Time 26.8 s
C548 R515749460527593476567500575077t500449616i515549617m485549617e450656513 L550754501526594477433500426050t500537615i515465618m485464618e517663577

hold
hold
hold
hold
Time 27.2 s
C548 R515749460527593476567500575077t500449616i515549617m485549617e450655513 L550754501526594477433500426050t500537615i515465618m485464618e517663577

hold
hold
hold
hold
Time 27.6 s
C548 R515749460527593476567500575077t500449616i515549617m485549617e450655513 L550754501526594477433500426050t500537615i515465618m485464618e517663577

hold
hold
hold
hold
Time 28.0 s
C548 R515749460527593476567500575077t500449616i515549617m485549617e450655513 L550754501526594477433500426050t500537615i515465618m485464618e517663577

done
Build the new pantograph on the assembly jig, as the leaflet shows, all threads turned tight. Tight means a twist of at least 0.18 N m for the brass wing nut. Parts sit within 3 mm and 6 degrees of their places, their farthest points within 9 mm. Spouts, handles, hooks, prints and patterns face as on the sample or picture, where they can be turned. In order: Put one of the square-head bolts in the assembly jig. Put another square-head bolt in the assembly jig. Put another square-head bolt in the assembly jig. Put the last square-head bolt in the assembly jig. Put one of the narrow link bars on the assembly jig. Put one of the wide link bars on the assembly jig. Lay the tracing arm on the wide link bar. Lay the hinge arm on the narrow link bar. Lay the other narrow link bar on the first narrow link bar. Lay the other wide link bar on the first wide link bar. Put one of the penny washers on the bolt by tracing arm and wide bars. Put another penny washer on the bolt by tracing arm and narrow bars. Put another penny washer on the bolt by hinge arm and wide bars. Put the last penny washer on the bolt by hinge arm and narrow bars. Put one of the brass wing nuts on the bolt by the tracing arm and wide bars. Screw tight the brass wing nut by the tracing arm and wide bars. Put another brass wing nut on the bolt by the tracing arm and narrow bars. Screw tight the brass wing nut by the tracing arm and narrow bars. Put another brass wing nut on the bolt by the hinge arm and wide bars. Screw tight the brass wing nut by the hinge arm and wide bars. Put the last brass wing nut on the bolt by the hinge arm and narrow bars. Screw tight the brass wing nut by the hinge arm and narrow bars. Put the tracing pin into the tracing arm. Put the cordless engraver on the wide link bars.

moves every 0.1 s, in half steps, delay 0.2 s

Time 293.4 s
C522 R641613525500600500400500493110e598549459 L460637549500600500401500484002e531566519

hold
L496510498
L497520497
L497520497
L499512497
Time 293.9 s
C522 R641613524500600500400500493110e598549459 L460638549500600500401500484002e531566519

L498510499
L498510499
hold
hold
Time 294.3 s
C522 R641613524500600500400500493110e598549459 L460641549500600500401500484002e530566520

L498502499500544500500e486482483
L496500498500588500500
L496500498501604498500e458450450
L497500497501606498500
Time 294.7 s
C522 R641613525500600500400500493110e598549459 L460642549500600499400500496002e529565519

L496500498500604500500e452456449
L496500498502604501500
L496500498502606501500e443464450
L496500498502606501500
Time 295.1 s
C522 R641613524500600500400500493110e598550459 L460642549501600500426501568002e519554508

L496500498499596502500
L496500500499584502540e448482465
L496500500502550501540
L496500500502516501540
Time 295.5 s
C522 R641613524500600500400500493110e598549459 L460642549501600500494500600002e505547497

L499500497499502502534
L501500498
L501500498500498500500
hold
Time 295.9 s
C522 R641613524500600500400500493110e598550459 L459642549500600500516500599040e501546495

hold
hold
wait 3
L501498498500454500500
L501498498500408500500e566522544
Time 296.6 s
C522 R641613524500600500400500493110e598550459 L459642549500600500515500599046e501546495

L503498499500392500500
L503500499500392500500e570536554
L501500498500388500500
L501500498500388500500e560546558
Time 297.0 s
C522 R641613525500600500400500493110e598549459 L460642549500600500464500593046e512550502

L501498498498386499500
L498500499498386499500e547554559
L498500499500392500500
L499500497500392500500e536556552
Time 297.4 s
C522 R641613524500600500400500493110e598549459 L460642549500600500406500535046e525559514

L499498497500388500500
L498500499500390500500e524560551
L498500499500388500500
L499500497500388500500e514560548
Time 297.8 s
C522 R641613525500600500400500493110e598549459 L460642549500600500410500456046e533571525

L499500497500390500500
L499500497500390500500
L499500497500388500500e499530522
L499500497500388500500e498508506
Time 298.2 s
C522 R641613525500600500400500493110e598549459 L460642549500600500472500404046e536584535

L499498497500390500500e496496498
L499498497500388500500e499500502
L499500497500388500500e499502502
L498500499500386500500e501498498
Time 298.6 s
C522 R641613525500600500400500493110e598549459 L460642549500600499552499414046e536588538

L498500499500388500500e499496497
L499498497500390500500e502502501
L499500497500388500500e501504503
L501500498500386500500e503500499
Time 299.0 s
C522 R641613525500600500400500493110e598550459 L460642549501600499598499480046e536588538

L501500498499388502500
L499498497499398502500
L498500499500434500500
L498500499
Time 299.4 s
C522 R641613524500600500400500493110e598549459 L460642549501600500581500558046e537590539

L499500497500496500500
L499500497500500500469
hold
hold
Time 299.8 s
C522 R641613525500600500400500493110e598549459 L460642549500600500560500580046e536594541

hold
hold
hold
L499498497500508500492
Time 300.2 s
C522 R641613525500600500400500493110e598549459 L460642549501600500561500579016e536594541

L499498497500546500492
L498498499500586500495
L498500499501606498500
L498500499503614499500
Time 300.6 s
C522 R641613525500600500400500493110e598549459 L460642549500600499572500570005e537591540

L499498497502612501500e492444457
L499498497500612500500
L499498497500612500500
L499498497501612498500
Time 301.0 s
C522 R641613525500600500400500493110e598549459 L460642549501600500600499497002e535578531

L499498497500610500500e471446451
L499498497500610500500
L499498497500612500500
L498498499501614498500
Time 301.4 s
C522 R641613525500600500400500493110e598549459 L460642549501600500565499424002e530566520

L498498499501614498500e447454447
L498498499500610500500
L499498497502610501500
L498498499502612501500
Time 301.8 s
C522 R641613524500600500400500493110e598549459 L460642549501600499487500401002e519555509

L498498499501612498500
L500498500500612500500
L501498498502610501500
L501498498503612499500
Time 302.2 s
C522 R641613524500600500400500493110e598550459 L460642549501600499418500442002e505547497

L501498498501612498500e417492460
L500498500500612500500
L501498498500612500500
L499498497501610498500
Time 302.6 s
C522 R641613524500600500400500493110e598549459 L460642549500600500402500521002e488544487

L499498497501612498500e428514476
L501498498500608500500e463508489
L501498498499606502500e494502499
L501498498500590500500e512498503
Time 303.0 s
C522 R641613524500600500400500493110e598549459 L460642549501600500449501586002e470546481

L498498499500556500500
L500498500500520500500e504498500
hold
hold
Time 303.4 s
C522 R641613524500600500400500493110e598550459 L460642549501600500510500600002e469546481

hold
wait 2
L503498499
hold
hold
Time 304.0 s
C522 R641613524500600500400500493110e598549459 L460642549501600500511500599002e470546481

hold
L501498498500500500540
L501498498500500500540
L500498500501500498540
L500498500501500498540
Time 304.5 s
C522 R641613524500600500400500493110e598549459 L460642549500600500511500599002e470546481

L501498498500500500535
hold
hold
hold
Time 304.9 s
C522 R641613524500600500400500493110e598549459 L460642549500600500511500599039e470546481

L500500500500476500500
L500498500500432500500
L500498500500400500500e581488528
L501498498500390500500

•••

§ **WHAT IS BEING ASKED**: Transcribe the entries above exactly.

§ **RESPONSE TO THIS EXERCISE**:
Time 26.8 s
C548 R515749460527593476567500575077t500449616i515549617m485549617e450656513 L550754501526594477433500426050t500537615i515465618m485464618e517663577

hold
hold
hold
hold
Time 27.2 s
C548 R515749460527593476567500575077t500449616i515549617m485549617e450655513 L550754501526594477433500426050t500537615i515465618m485464618e517663577

hold
hold
hold
hold
Time 27.6 s
C548 R515749460527593476567500575077t500449616i515549617m485549617e450655513 L550754501526594477433500426050t500537615i515465618m485464618e517663577

hold
hold
hold
hold
Time 28.0 s
C548 R515749460527593476567500575077t500449616i515549617m485549617e450655513 L550754501526594477433500426050t500537615i515465618m485464618e517663577

done
Build the new pantograph on the assembly jig, as the leaflet shows, all threads turned tight. Tight means a twist of at least 0.18 N m for the brass wing nut. Parts sit within 3 mm and 6 degrees of their places, their farthest points within 9 mm. Spouts, handles, hooks, prints and patterns face as on the sample or picture, where they can be turned. In order: Put one of the square-head bolts in the assembly jig. Put another square-head bolt in the assembly jig. Put another square-head bolt in the assembly jig. Put the last square-head bolt in the assembly jig. Put one of the narrow link bars on the assembly jig. Put one of the wide link bars on the assembly jig. Lay the tracing arm on the wide link bar. Lay the hinge arm on the narrow link bar. Lay the other narrow link bar on the first narrow link bar. Lay the other wide link bar on the first wide link bar. Put one of the penny washers on the bolt by tracing arm and wide bars. Put another penny washer on the bolt by tracing arm and narrow bars. Put another penny washer on the bolt by hinge arm and wide bars. Put the last penny washer on the bolt by hinge arm and narrow bars. Put one of the brass wing nuts on the bolt by the tracing arm and wide bars. Screw tight the brass wing nut by the tracing arm and wide bars. Put another brass wing nut on the bolt by the tracing arm and narrow bars. Screw tight the brass wing nut by the tracing arm and narrow bars. Put another brass wing nut on the bolt by the hinge arm and wide bars. Screw tight the brass wing nut by the hinge arm and wide bars. Put the last brass wing nut on the bolt by the hinge arm and narrow bars. Screw tight the brass wing nut by the hinge arm and narrow bars. Put the tracing pin into the tracing arm. Put the cordless engraver on the wide link bars.

moves every 0.1 s, in half steps, delay 0.2 s

Time 293.4 s
C522 R641613525500600500400500493110e598549459 L460637549500600500401500484002e531566519

hold
L496510498
L497520497
L497520497
L499512497
Time 293.9 s
C522 R641613524500600500400500493110e598549459 L460638549500600500401500484002e531566519

L498510499
L498510499
hold
hold
Time 294.3 s
C522 R641613524500600500400500493110e598549459 L460641549500600500401500484002e530566520

L498502499500544500500e486482483
L496500498500588500500
L496500498501604498500e458450450
L497500497501606498500
Time 294.7 s
C522 R641613525500600500400500493110e598549459 L460642549500600499400500496002e529565519

L496500498500604500500e452456449
L496500498502604501500
L496500498502606501500e443464450
L496500498502606501500
Time 295.1 s
C522 R641613524500600500400500493110e598550459 L460642549501600500426501568002e519554508

L496500498499596502500
L496500500499584502540e448482465
L496500500502550501540
L496500500502516501540
Time 295.5 s
C522 R641613524500600500400500493110e598549459 L460642549501600500494500600002e505547497

L499500497499502502534
L501500498
L501500498500498500500
hold
Time 295.9 s
C522 R641613524500600500400500493110e598550459 L459642549500600500516500599040e501546495

hold
hold
wait 3
L501498498500454500500
L501498498500408500500e566522544
Time 296.6 s
C522 R641613524500600500400500493110e598550459 L459642549500600500515500599046e501546495

L503498499500392500500
L503500499500392500500e570536554
L501500498500388500500
L501500498500388500500e560546558
Time 297.0 s
C522 R641613525500600500400500493110e598549459 L460642549500600500464500593046e512550502

L501498498498386499500
L498500499498386499500e547554559
L498500499500392500500
L499500497500392500500e536556552
Time 297.4 s
C522 R641613524500600500400500493110e598549459 L460642549500600500406500535046e525559514

L499498497500388500500
L498500499500390500500e524560551
L498500499500388500500
L499500497500388500500e514560548
Time 297.8 s
C522 R641613525500600500400500493110e598549459 L460642549500600500410500456046e533571525

L499500497500390500500
L499500497500390500500
L499500497500388500500e499530522
L499500497500388500500e498508506
Time 298.2 s
C522 R641613525500600500400500493110e598549459 L460642549500600500472500404046e536584535

L499498497500390500500e496496498
L499498497500388500500e499500502
L499500497500388500500e499502502
L498500499500386500500e501498498
Time 298.6 s
C522 R641613525500600500400500493110e598549459 L460642549500600499552499414046e536588538

L498500499500388500500e499496497
L499498497500390500500e502502501
L499500497500388500500e501504503
L501500498500386500500e503500499
Time 299.0 s
C522 R641613525500600500400500493110e598550459 L460642549501600499598499480046e536588538

L501500498499388502500
L499498497499398502500
L498500499500434500500
L498500499
Time 299.4 s
C522 R641613524500600500400500493110e598549459 L460642549501600500581500558046e537590539

L499500497500496500500
L499500497500500500469
hold
hold
Time 299.8 s
C522 R641613525500600500400500493110e598549459 L460642549500600500560500580046e536594541

hold
hold
hold
L499498497500508500492
Time 300.2 s
C522 R641613525500600500400500493110e598549459 L460642549501600500561500579016e536594541

L499498497500546500492
L498498499500586500495
L498500499501606498500
L498500499503614499500
Time 300.6 s
C522 R641613525500600500400500493110e598549459 L460642549500600499572500570005e537591540

L499498497502612501500e492444457
L499498497500612500500
L499498497500612500500
L499498497501612498500
Time 301.0 s
C522 R641613525500600500400500493110e598549459 L460642549501600500600499497002e535578531

L499498497500610500500e471446451
L499498497500610500500
L499498497500612500500
L498498499501614498500
Time 301.4 s
C522 R641613525500600500400500493110e598549459 L460642549501600500565499424002e530566520

L498498499501614498500e447454447
L498498499500610500500
L499498497502610501500
L498498499502612501500
Time 301.8 s
C522 R641613524500600500400500493110e598549459 L460642549501600499487500401002e519555509

L498498499501612498500
L500498500500612500500
L501498498502610501500
L501498498503612499500
Time 302.2 s
C522 R641613524500600500400500493110e598550459 L460642549501600499418500442002e505547497

L501498498501612498500e417492460
L500498500500612500500
L501498498500612500500
L499498497501610498500
Time 302.6 s
C522 R641613524500600500400500493110e598549459 L460642549500600500402500521002e488544487

L499498497501612498500e428514476
L501498498500608500500e463508489
L501498498499606502500e494502499
L501498498500590500500e512498503
Time 303.0 s
C522 R641613524500600500400500493110e598549459 L460642549501600500449501586002e470546481

L498498499500556500500
L500498500500520500500e504498500
hold
hold
Time 303.4 s
C522 R641613524500600500400500493110e598550459 L460642549501600500510500600002e469546481

hold
wait 2
L503498499
hold
hold
Time 304.0 s
C522 R641613524500600500400500493110e598549459 L460642549501600500511500599002e470546481

hold
L501498498500500500540
L501498498500500500540
L500498500501500498540
L500498500501500498540
Time 304.5 s
C522 R641613524500600500400500493110e598549459 L460642549500600500511500599002e470546481

L501498498500500500535
hold
hold
hold
Time 304.9 s
C522 R641613524500600500400500493110e598549459 L460642549500600500511500599039e470546481

L500500500500476500500
L500498500500432500500
L500498500500400500500e581488528
L501498498500390500500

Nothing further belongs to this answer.